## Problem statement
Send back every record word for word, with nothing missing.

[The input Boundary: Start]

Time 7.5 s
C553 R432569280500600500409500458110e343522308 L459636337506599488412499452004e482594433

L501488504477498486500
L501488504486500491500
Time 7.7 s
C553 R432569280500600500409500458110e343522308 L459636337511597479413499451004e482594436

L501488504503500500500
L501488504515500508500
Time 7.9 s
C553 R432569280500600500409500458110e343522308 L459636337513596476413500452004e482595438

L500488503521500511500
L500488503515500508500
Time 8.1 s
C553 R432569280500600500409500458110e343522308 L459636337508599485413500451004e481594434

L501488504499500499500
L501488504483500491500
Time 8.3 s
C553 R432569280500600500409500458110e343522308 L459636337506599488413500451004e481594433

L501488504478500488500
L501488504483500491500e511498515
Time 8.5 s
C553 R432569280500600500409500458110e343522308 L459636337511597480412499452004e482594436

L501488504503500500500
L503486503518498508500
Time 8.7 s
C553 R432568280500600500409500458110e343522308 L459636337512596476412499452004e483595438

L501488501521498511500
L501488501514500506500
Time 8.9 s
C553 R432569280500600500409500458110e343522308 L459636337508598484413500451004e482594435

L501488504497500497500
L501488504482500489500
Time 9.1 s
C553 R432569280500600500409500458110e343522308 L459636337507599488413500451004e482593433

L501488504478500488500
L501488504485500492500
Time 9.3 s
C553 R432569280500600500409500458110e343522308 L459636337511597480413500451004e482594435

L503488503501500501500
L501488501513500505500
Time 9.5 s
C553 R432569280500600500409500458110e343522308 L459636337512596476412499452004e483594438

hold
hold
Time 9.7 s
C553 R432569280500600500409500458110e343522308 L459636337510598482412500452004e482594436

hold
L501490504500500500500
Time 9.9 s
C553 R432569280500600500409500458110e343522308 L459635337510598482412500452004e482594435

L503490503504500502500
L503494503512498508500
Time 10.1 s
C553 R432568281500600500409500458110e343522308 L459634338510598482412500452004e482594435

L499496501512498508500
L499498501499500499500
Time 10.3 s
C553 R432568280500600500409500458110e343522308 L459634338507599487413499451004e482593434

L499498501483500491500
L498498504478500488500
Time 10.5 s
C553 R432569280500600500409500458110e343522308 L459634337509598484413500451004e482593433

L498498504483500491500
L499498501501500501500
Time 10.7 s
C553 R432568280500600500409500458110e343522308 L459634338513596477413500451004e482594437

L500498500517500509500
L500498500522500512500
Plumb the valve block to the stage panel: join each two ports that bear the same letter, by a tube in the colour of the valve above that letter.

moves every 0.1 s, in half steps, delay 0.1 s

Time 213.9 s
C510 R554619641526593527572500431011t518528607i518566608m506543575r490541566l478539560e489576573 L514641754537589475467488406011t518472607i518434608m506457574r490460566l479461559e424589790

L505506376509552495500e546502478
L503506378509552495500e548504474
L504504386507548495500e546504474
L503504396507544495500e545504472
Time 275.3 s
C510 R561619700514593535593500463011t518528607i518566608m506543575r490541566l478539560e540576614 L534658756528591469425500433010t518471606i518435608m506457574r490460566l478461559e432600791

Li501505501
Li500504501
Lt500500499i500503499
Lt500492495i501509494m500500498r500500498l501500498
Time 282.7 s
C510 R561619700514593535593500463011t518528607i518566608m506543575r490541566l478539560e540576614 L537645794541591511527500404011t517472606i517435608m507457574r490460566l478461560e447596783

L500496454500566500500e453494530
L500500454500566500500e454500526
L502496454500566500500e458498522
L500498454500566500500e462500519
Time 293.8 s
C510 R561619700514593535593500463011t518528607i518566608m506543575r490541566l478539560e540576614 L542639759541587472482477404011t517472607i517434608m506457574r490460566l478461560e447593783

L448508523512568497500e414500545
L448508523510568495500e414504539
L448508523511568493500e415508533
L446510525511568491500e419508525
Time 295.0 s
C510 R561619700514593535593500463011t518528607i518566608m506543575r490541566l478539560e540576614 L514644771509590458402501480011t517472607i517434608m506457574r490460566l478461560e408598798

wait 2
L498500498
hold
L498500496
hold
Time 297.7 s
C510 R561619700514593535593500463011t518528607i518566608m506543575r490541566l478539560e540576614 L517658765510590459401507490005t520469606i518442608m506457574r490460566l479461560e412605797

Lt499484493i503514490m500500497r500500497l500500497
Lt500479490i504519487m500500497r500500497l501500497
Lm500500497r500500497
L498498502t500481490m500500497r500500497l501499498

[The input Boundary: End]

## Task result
Time 7.5 s
C553 R432569280500600500409500458110e343522308 L459636337506599488412499452004e482594433

L501488504477498486500
L501488504486500491500
Time 7.7 s
C553 R432569280500600500409500458110e343522308 L459636337511597479413499451004e482594436

L501488504503500500500
L501488504515500508500
Time 7.9 s
C553 R432569280500600500409500458110e343522308 L459636337513596476413500452004e482595438

L500488503521500511500
L500488503515500508500
Time 8.1 s
C553 R432569280500600500409500458110e343522308 L459636337508599485413500451004e481594434

L501488504499500499500
L501488504483500491500
Time 8.3 s
C553 R432569280500600500409500458110e343522308 L459636337506599488413500451004e481594433

L501488504478500488500
L501488504483500491500e511498515
Time 8.5 s
C553 R432569280500600500409500458110e343522308 L459636337511597480412499452004e482594436

L501488504503500500500
L503486503518498508500
Time 8.7 s
C553 R432568280500600500409500458110e343522308 L459636337512596476412499452004e483595438

L501488501521498511500
L501488501514500506500
Time 8.9 s
C553 R432569280500600500409500458110e343522308 L459636337508598484413500451004e482594435

L501488504497500497500
L501488504482500489500
Time 9.1 s
C553 R432569280500600500409500458110e343522308 L459636337507599488413500451004e482593433

L501488504478500488500
L501488504485500492500
Time 9.3 s
C553 R432569280500600500409500458110e343522308 L459636337511597480413500451004e482594435

L503488503501500501500
L501488501513500505500
Time 9.5 s
C553 R432569280500600500409500458110e343522308 L459636337512596476412499452004e483594438

hold
hold
Time 9.7 s
C553 R432569280500600500409500458110e343522308 L459636337510598482412500452004e482594436

hold
L501490504500500500500
Time 9.9 s
C553 R432569280500600500409500458110e343522308 L459635337510598482412500452004e482594435

L503490503504500502500
L503494503512498508500
Time 10.1 s
C553 R432568281500600500409500458110e343522308 L459634338510598482412500452004e482594435

L499496501512498508500
L499498501499500499500
Time 10.3 s
C553 R432568280500600500409500458110e343522308 L459634338507599487413499451004e482593434

L499498501483500491500
L498498504478500488500
Time 10.5 s
C553 R432569280500600500409500458110e343522308 L459634337509598484413500451004e482593433

L498498504483500491500
L499498501501500501500
Time 10.7 s
C553 R432568280500600500409500458110e343522308 L459634338513596477413500451004e482594437

L500498500517500509500
L500498500522500512500
Plumb the valve block to the stage panel: join each two ports that bear the same letter, by a tube in the colour of the valve above that letter.

moves every 0.1 s, in half steps, delay 0.1 s

Time 213.9 s
C510 R554619641526593527572500431011t518528607i518566608m506543575r490541566l478539560e489576573 L514641754537589475467488406011t518472607i518434608m506457574r490460566l479461559e424589790

L505506376509552495500e546502478
L503506378509552495500e548504474
L504504386507548495500e546504474
L503504396507544495500e545504472
Time 275.3 s
C510 R561619700514593535593500463011t518528607i518566608m506543575r490541566l478539560e540576614 L534658756528591469425500433010t518471606i518435608m506457574r490460566l478461559e432600791

Li501505501
Li500504501
Lt500500499i500503499
Lt500492495i501509494m500500498r500500498l501500498
Time 282.7 s
C510 R561619700514593535593500463011t518528607i518566608m506543575r490541566l478539560e540576614 L537645794541591511527500404011t517472606i517435608m507457574r490460566l478461560e447596783

L500496454500566500500e453494530
L500500454500566500500e454500526
L502496454500566500500e458498522
L500498454500566500500e462500519
Time 293.8 s
C510 R561619700514593535593500463011t518528607i518566608m506543575r490541566l478539560e540576614 L542639759541587472482477404011t517472607i517434608m506457574r490460566l478461560e447593783

L448508523512568497500e414500545
L448508523510568495500e414504539
L448508523511568493500e415508533
L446510525511568491500e419508525
Time 295.0 s
C510 R561619700514593535593500463011t518528607i518566608m506543575r490541566l478539560e540576614 L514644771509590458402501480011t517472607i517434608m506457574r490460566l478461560e408598798

wait 2
L498500498
hold
L498500496
hold
Time 297.7 s
C510 R561619700514593535593500463011t518528607i518566608m506543575r490541566l478539560e540576614 L517658765510590459401507490005t520469606i518442608m506457574r490460566l479461560e412605797

Lt499484493i503514490m500500497r500500497l500500497
Lt500479490i504519487m500500497r500500497l501500497
Lm500500497r500500497
L498498502t500481490m500500497r500500497l501499498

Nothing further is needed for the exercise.